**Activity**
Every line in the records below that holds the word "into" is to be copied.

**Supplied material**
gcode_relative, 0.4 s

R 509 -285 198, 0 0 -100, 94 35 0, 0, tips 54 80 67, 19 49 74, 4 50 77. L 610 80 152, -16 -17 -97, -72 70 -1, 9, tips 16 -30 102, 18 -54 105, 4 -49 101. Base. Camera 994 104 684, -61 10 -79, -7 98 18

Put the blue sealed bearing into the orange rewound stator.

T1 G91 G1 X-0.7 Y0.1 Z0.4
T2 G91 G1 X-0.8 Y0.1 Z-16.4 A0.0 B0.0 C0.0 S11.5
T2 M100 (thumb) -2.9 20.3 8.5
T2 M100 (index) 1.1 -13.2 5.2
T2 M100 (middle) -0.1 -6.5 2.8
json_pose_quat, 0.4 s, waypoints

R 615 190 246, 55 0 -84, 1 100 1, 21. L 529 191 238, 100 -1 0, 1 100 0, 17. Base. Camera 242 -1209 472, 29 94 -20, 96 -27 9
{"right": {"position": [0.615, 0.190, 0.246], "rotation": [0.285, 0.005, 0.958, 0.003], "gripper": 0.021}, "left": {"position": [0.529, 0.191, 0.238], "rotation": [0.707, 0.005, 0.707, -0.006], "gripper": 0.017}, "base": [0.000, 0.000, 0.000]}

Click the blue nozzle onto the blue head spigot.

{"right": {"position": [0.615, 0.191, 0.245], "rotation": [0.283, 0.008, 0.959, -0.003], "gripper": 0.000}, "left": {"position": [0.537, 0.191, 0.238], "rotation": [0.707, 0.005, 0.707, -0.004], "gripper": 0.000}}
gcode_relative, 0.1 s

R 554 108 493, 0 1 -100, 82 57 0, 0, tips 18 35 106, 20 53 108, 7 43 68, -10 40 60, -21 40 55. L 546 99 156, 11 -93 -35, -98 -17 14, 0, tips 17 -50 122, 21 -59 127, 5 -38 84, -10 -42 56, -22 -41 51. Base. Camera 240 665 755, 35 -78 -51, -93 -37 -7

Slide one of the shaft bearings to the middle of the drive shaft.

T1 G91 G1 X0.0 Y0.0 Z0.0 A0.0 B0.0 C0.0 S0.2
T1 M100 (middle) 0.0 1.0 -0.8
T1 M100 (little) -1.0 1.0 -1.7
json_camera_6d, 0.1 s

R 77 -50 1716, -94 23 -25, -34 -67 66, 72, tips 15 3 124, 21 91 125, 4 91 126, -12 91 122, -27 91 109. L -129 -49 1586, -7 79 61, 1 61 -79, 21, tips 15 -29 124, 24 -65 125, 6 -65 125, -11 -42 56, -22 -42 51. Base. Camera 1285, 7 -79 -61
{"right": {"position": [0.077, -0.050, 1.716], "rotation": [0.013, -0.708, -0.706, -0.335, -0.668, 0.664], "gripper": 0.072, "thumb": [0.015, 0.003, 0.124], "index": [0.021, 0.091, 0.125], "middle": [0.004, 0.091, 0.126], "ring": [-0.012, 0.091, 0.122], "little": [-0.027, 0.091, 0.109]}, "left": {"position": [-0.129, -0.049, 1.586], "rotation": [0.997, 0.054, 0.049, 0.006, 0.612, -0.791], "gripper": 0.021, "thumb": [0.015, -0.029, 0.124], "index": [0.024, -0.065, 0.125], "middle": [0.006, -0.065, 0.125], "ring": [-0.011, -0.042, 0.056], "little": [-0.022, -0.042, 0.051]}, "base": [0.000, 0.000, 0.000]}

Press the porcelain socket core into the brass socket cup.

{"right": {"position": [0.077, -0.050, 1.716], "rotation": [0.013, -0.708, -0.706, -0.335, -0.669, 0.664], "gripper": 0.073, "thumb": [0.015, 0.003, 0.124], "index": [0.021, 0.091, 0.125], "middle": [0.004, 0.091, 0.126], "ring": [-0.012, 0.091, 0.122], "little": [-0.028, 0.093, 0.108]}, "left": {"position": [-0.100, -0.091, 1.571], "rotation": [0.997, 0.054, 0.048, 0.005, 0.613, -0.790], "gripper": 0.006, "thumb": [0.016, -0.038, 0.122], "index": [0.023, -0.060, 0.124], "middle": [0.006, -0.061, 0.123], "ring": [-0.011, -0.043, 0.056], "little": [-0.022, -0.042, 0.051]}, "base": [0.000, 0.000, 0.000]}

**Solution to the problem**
Put the blue sealed bearing into the orange rewound stator.
Press the porcelain socket core into the brass socket cup.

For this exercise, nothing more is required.